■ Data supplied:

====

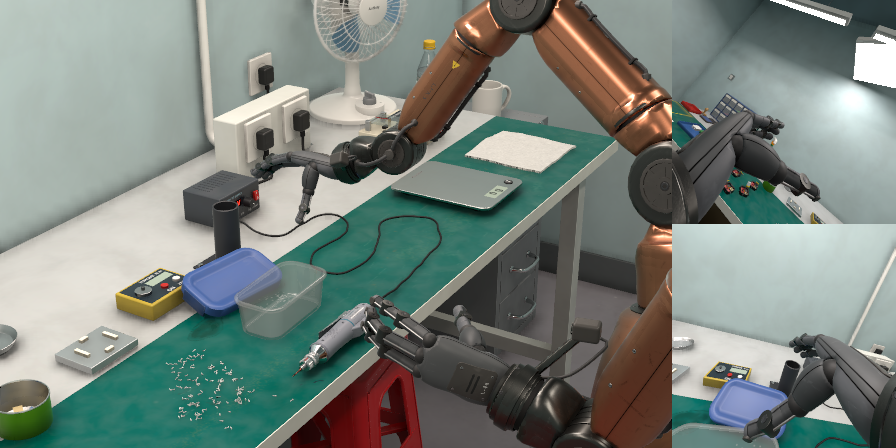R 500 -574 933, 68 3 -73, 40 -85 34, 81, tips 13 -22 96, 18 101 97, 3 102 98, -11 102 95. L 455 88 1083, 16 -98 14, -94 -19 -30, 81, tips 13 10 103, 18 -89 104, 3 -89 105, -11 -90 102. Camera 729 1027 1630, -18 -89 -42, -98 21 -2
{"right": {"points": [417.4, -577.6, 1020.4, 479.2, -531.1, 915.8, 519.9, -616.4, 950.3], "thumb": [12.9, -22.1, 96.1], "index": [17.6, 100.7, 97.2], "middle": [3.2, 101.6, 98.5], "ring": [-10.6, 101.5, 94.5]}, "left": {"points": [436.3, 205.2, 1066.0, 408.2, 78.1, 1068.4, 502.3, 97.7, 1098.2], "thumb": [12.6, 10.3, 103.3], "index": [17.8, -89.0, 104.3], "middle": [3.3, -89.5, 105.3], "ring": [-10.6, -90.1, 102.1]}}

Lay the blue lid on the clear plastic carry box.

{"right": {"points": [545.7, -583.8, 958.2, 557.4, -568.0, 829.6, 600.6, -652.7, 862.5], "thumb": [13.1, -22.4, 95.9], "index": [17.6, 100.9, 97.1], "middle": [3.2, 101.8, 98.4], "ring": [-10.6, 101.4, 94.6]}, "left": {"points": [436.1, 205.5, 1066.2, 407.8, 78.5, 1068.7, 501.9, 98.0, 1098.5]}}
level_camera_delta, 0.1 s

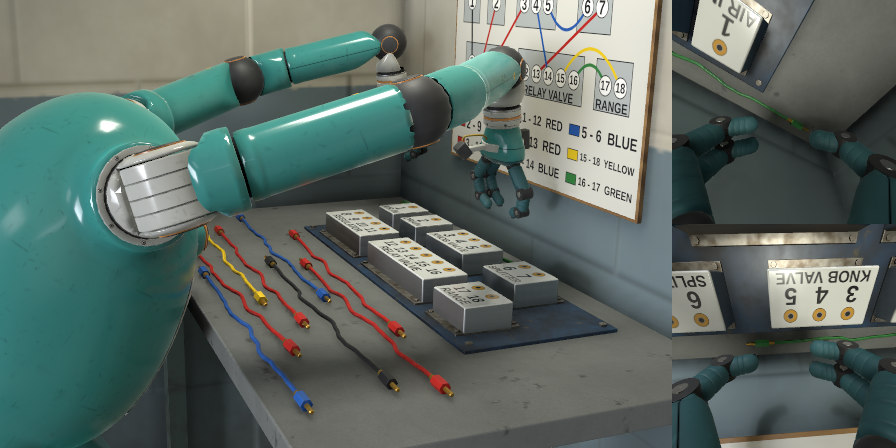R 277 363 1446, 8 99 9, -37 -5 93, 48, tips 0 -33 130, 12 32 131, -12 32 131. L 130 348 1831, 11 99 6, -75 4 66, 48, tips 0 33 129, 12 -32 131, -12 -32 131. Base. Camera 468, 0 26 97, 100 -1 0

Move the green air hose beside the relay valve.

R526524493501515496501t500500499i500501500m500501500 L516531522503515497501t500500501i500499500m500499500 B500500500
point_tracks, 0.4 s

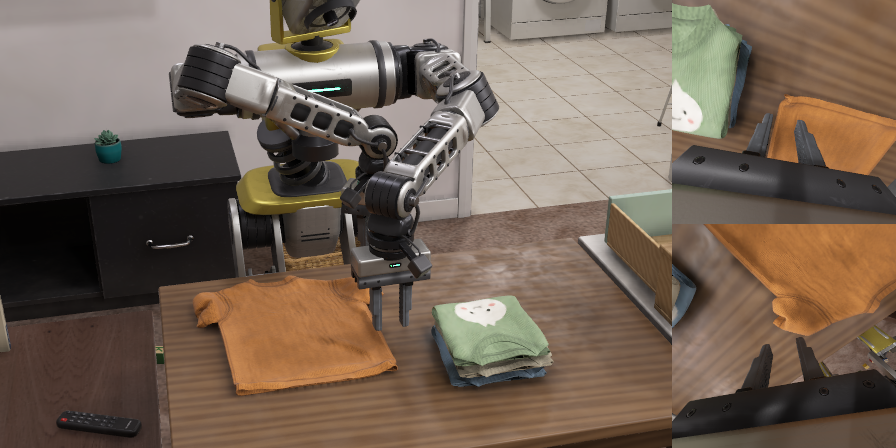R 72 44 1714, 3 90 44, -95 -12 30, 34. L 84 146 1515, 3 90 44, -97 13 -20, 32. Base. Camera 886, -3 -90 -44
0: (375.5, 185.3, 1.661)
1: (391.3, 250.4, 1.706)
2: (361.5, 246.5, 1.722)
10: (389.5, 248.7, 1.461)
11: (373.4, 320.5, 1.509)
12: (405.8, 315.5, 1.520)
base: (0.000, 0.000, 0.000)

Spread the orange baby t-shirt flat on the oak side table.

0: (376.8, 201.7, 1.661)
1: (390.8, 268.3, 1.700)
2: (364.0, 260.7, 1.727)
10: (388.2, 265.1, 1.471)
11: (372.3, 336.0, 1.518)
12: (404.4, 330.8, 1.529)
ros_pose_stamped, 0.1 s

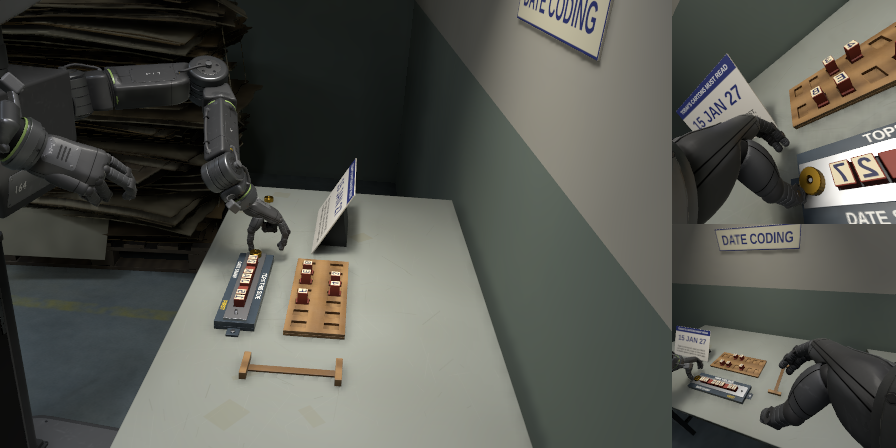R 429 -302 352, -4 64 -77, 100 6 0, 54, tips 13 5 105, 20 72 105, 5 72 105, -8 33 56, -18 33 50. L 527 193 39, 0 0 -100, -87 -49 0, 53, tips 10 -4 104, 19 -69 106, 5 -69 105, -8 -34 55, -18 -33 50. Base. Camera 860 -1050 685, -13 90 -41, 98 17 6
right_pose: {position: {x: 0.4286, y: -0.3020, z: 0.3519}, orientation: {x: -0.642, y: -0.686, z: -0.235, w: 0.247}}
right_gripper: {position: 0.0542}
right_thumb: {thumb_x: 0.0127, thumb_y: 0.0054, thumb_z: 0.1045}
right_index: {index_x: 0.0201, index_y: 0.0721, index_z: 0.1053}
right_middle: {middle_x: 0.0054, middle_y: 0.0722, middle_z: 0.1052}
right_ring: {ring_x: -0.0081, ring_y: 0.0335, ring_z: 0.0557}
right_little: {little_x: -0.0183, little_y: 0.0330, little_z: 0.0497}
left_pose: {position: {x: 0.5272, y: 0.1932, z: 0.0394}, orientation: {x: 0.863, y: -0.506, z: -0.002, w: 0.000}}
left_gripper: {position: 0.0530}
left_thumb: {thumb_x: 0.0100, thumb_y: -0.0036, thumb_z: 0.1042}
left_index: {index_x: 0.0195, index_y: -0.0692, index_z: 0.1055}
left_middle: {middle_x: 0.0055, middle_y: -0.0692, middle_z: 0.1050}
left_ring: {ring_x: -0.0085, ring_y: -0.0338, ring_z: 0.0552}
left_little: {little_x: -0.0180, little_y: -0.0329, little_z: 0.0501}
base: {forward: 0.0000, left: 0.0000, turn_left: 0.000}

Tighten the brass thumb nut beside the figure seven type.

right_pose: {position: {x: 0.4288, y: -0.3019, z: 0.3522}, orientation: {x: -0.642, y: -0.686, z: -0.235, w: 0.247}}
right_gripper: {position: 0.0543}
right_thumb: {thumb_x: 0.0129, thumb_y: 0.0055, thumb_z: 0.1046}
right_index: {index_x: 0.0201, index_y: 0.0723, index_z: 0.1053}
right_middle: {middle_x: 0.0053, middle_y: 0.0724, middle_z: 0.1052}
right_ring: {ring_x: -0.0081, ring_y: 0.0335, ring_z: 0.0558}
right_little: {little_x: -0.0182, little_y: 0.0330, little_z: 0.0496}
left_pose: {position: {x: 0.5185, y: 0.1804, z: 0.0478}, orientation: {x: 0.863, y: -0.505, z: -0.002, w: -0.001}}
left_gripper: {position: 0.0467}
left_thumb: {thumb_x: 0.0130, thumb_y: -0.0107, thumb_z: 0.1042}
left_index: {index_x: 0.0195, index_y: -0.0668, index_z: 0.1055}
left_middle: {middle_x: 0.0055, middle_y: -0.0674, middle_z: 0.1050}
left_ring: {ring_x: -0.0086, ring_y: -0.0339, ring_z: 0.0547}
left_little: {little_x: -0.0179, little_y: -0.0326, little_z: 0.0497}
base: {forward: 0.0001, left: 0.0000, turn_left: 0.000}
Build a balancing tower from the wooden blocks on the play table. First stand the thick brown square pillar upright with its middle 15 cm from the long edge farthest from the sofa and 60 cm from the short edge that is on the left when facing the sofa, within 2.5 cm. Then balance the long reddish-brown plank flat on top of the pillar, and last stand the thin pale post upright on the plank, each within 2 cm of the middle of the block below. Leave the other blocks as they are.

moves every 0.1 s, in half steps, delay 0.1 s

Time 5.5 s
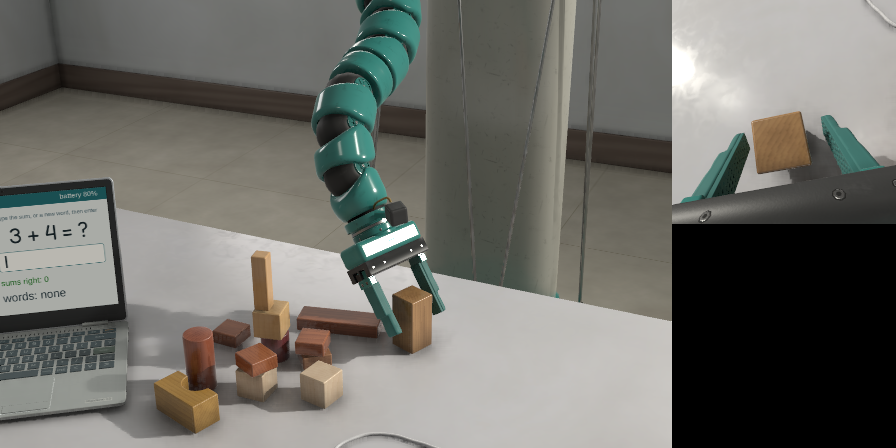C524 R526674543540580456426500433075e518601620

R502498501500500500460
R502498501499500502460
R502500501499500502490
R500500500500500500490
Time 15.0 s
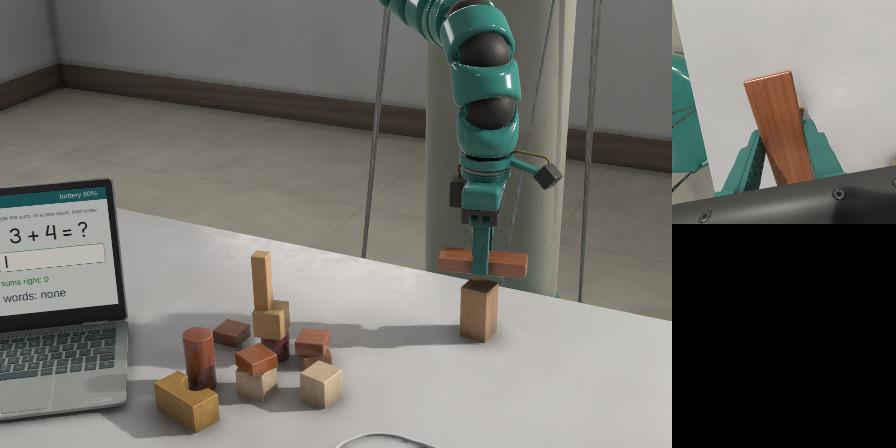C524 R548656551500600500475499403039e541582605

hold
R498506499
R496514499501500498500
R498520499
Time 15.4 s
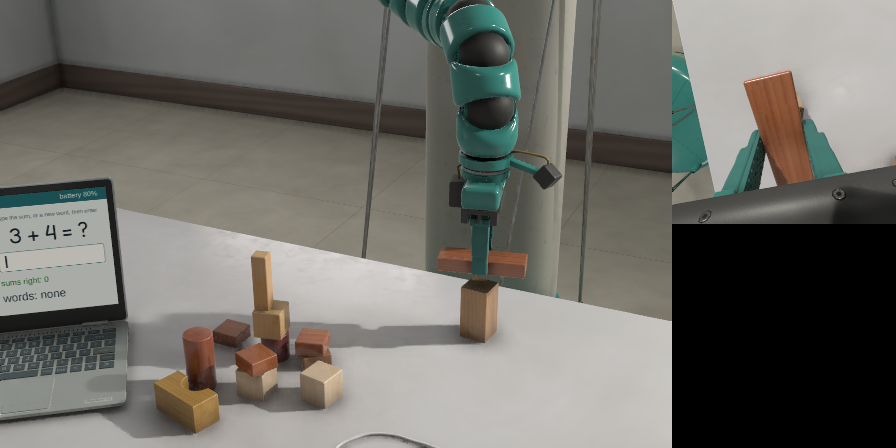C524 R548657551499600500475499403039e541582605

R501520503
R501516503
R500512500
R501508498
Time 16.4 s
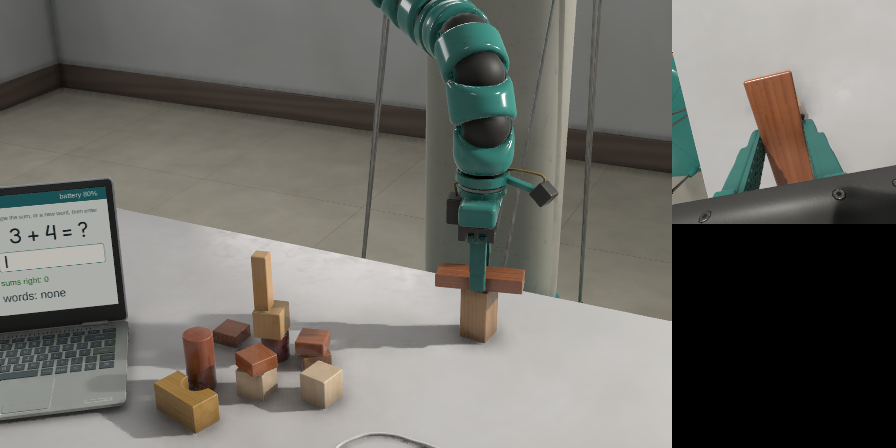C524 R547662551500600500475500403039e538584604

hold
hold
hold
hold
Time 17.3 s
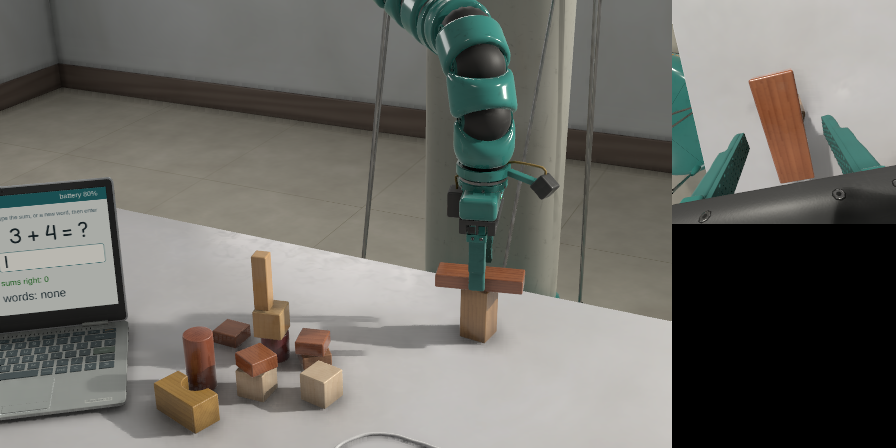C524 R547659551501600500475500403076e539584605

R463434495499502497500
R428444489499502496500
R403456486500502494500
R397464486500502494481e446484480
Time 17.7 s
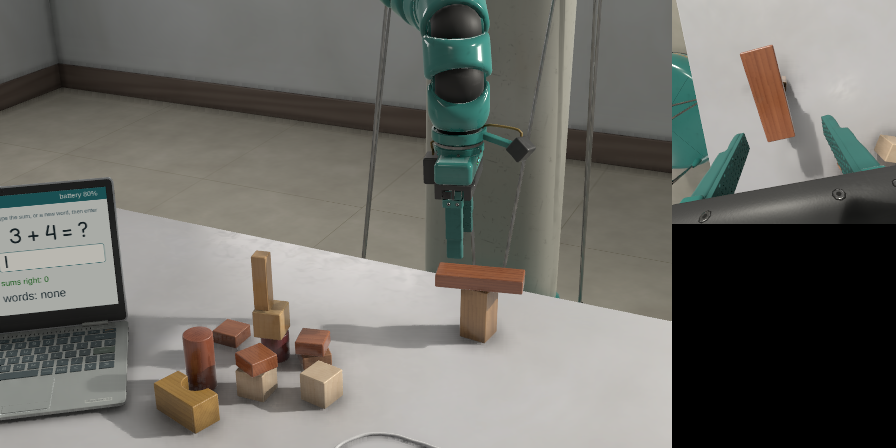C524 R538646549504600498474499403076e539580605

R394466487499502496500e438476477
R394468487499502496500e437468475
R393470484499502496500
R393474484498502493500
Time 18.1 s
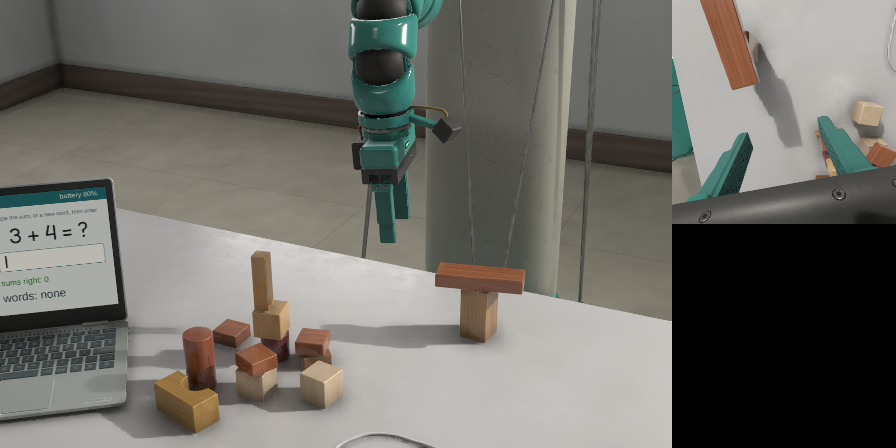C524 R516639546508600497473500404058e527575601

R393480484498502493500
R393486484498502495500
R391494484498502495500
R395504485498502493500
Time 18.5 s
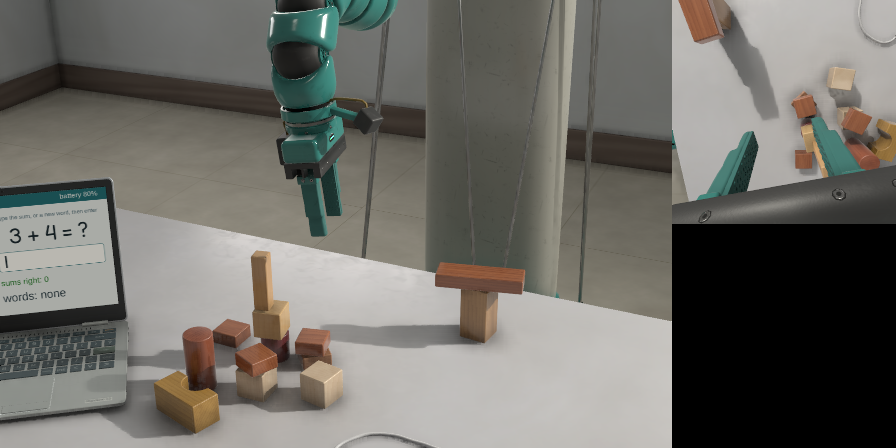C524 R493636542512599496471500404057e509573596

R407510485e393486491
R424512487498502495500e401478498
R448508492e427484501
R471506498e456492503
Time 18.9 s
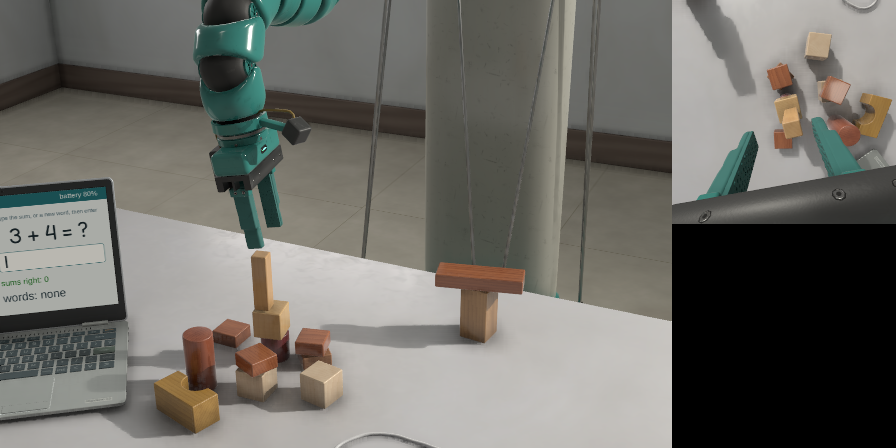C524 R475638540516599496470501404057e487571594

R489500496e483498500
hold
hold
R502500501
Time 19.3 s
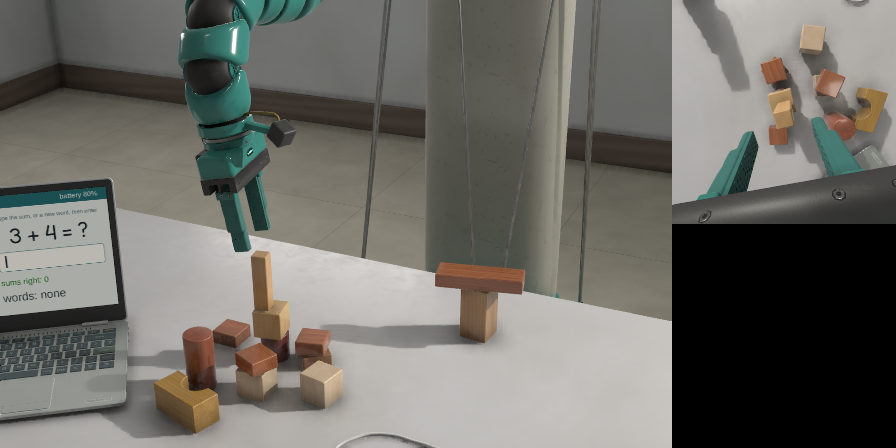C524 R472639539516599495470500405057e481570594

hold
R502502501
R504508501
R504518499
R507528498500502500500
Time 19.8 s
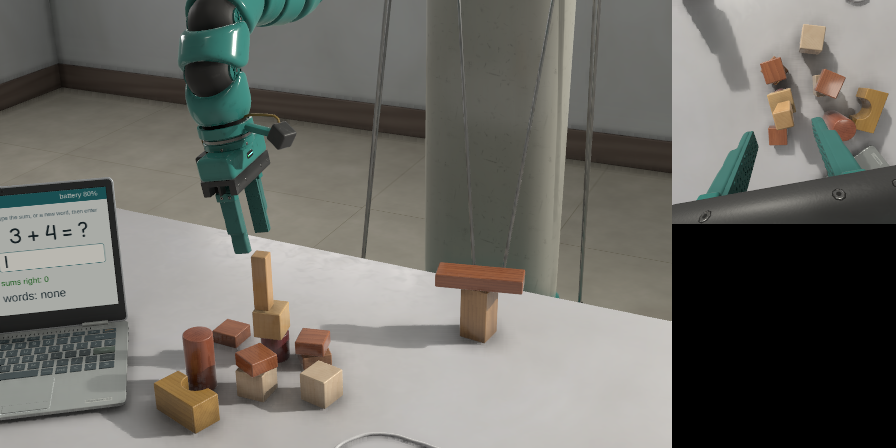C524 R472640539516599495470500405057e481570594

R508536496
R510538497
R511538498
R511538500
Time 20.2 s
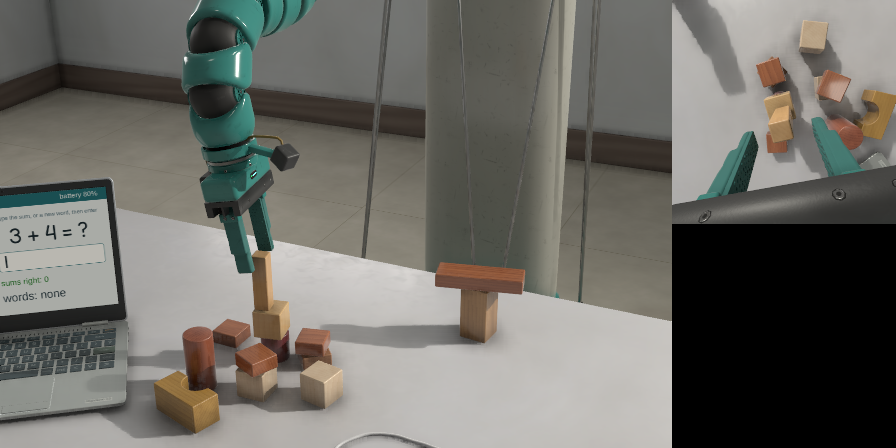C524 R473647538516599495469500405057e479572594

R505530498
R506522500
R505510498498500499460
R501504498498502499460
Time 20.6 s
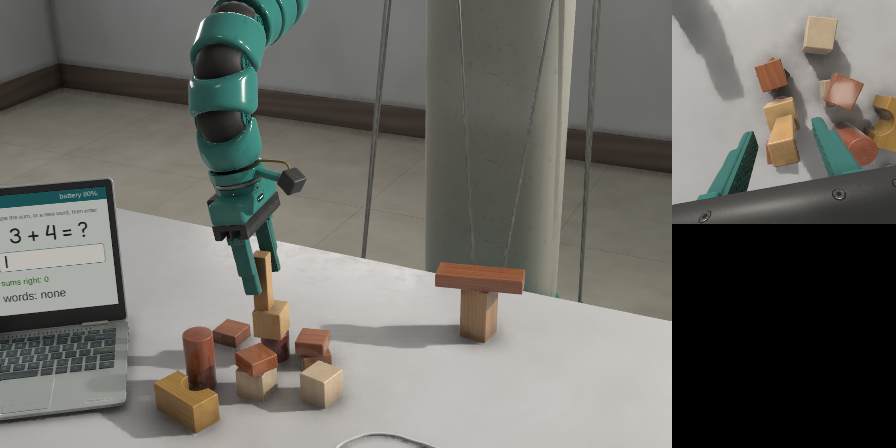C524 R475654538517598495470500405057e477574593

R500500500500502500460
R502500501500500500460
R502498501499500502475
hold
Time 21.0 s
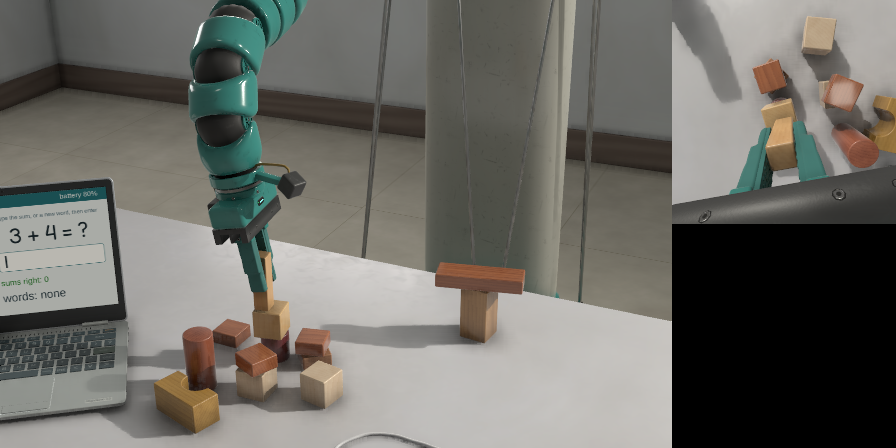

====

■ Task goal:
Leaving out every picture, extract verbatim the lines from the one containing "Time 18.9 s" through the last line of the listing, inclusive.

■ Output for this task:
Time 18.9 s
C524 R475638540516599496470501404057e487571594

R489500496e483498500
hold
hold
R502500501
Time 19.3 s
C524 R472639539516599495470500405057e481570594

hold
R502502501
R504508501
R504518499
R507528498500502500500
Time 19.8 s
C524 R472640539516599495470500405057e481570594

R508536496
R510538497
R511538498
R511538500
Time 20.2 s
C524 R473647538516599495469500405057e479572594

R505530498
R506522500
R505510498498500499460
R501504498498502499460
Time 20.6 s
C524 R475654538517598495470500405057e477574593

R500500500500502500460
R502500501500500500460
R502498501499500502475
hold
Time 21.0 s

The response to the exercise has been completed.